John is older than Mary. John is younger than Tom. Sarah is younger than Tom. Bob is older than Mary. Joseph is older than Kate. Olivia is older than Amelia. Joseph is younger than William. Bob is younger than Daniel. Amelia is younger than Emma. Kate is older than Sarah. Joseph is older than Mary. William is older than Mary. Sophia is older than Kate. Emma is younger than Tom. William is younger than Tom. Sophia is younger than John. Olivia is younger than William.

The study aims to measure the effects of an exercise on older individuals, and there is limited space available, so only the oldest person from this list can participate at this moment.
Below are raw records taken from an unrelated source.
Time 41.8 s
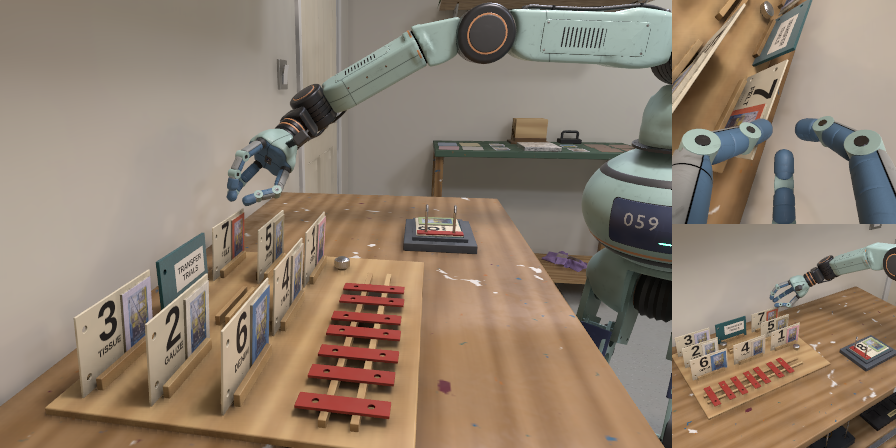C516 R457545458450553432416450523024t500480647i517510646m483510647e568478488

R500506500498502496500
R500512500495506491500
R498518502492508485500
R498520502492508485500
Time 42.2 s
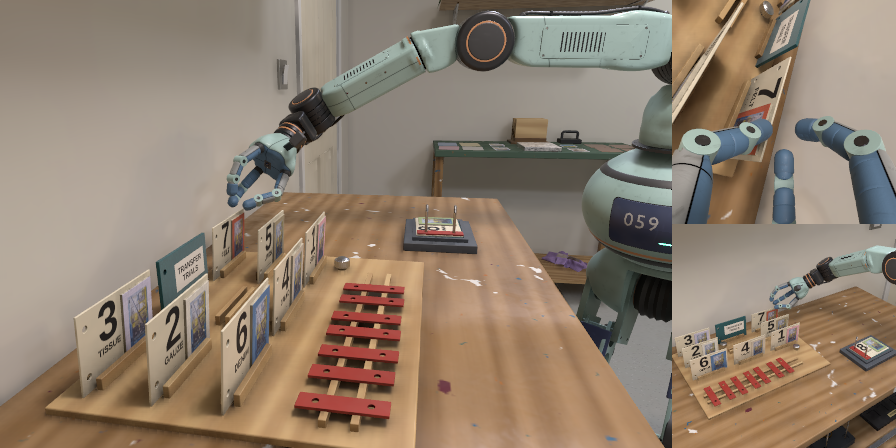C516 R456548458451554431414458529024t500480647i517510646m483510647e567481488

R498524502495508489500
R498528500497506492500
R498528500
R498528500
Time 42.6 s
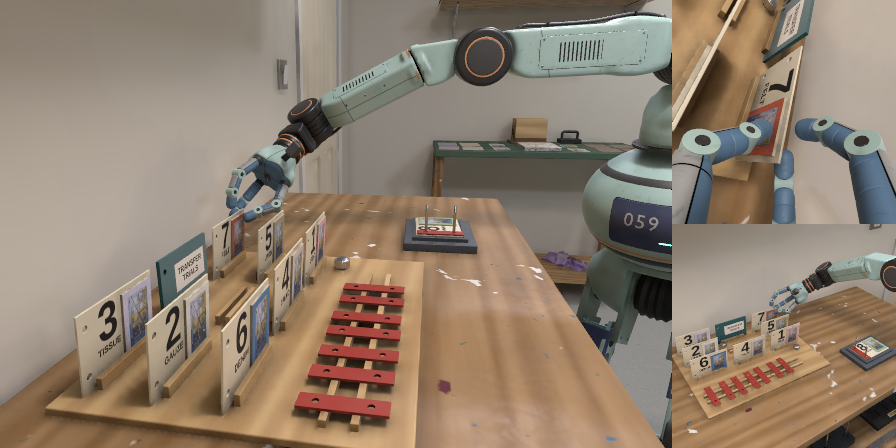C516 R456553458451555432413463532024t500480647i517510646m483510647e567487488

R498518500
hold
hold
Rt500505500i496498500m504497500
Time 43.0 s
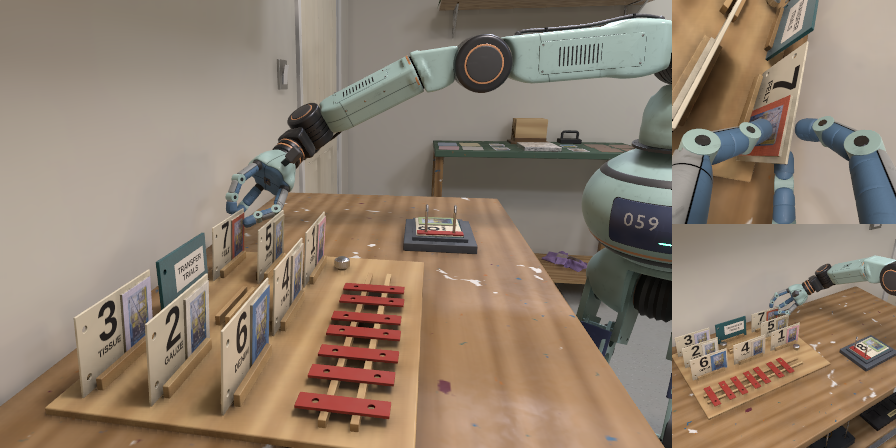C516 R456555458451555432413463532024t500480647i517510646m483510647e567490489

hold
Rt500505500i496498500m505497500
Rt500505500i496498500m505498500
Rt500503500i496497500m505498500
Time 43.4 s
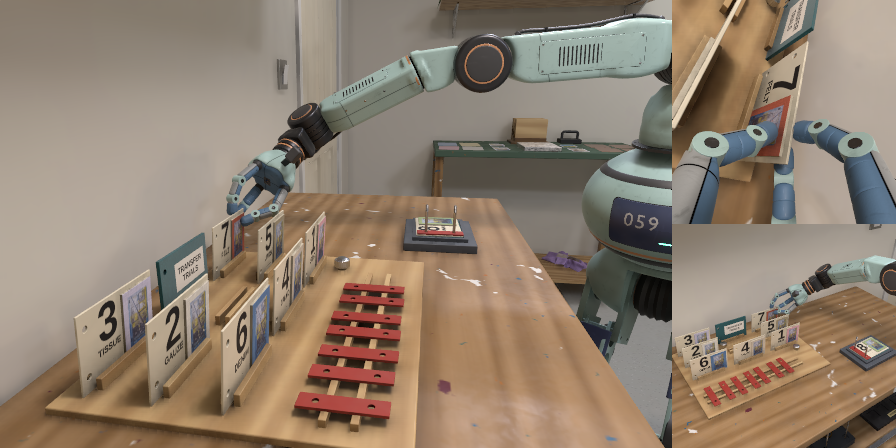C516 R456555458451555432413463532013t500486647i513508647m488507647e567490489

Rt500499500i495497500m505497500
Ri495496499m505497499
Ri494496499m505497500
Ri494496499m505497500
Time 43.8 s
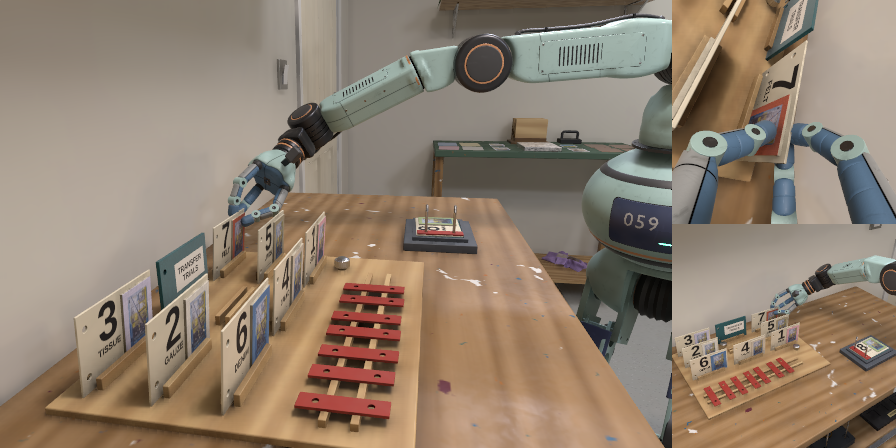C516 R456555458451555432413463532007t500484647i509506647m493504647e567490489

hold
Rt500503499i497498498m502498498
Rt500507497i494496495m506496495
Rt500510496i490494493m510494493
You need to select the oldest person. If it is not possible to determine, just list the candidates for the oldest person. Work carefully.

GPT-4o-latest, GPT-4 Turbo, Gemini-1.5-pro-exp-0827 all incorrectly state that Tom is the oldest.

*The only one that got it right was Sonnet 3.5, saying that the candidates are Tom and Daniel.

Note that this is a common example of condensing information. A large file could be reduced to these 200 tokens of essential information, but the LLM would struggle to reason about it due to its high density.